When I was a kid, India to me meant waking up to a Masjid's Azan, smiling at the early temple worshippers as I passed them by, and fearlessly praying a Christian prayer in my school. Back then, India for me meant marveling at the architecture of every place of worship with no malice. It meant reading legends of Ram, Krishna, Guru Gobind, Jesus and the prophets with equal awe and excitement. In fact, it didn't feel weird reading Mahabharata for three continuous library classes because I LIKED the story. Back then, it didn't even feel weird to ask my fellow schoolmates about their religion.

One night, I remember seeing tears in my mum's eyes as she left her friend's group after they shared some vile messages. I remember feeling that I would never have to go through such heartbreak for my friends will forever keep their heads above religion, cultures, and beliefs. Now, as a seventeen-year-old (yes, not even eighteen, not even 'mature', but then which one of us are?), I feel those thoughts to be nothing but "MITHYA."

As I grew this very society took my heart and dissolved it in the murky acid of politics and hate until all that remained as my identity was my religion. Not Country, but religion.

I know many of you reading would either curse and call me 'a leftist Muslim talking against the ideologies of right' or praise and call me 'a true leftist.' BUT I AM NEITHER! I AM JUST A YOUNG INDIAN KID FOR HEAVENS SAKE! Hell, I dont even know what means right-wing and what means left! All I understand is the meaning of right and wrong.

Maybe it's so because I live in a Muslim community with a church at its entrance, and a temple close at hand; maybe it's because I lived alongside the residents of Nepal House who celebrated festivities of all religion with the same vigor, or maybe it is so because I grew up feeling proud of my country for all the people and culture it hosted.

Whatever may be the reason, I am thankful for it because now I see myself as the son of this soil before I see myself as the son of my religion.

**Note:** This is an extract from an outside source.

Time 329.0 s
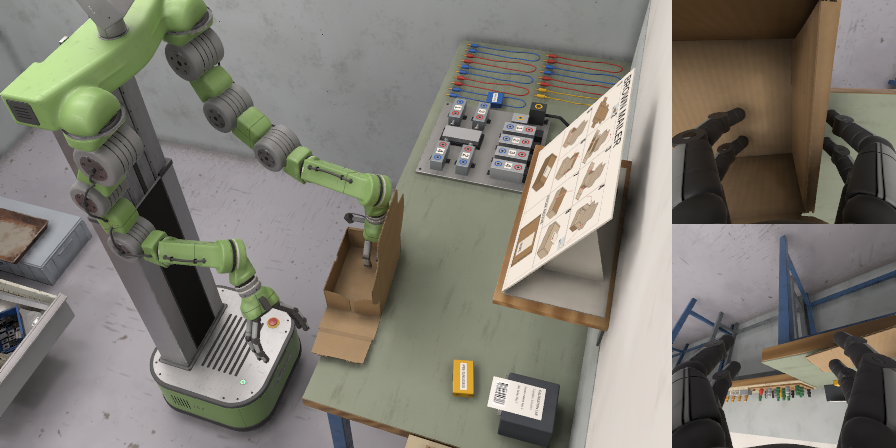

And as a son of BHARAT MATA/MA/AMMA/AAI/ETC., I demand the sanity of my motherland, I demand her peace back, I demand my positivity back, I demand my constitution back, my friends back, my family back!

And if you can't give them back to me, dear leaders, you don't deserve to stand on the pedestal and lead my country,  you don't deserve to put your dirty hands on my constitution, you don't deserve to swear by it. You Don't. Deserve. Anything.